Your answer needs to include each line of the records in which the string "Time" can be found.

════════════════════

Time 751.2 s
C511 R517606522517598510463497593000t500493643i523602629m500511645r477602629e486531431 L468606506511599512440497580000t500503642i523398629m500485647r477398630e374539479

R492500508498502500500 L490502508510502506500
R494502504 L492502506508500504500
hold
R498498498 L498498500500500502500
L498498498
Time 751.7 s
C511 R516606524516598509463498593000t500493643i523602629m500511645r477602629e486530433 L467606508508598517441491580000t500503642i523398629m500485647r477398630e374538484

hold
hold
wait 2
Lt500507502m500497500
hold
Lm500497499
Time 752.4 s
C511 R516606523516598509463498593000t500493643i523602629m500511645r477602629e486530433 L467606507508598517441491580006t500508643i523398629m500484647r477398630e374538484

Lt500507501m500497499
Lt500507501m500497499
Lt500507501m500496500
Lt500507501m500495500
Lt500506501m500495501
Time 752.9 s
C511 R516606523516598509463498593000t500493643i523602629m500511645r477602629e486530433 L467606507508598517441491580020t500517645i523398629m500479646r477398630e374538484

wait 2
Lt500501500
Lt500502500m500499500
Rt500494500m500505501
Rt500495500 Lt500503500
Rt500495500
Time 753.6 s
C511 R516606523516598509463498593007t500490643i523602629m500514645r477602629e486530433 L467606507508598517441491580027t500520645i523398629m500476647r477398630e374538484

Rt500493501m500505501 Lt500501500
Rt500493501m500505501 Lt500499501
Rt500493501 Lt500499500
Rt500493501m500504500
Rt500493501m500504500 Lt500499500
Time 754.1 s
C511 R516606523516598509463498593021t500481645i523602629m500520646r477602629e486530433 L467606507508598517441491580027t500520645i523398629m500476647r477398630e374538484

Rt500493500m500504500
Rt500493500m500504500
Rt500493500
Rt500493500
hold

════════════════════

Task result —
Time 751.2 s
Time 751.7 s
Time 752.4 s
Time 752.9 s
Time 753.6 s
Time 754.1 s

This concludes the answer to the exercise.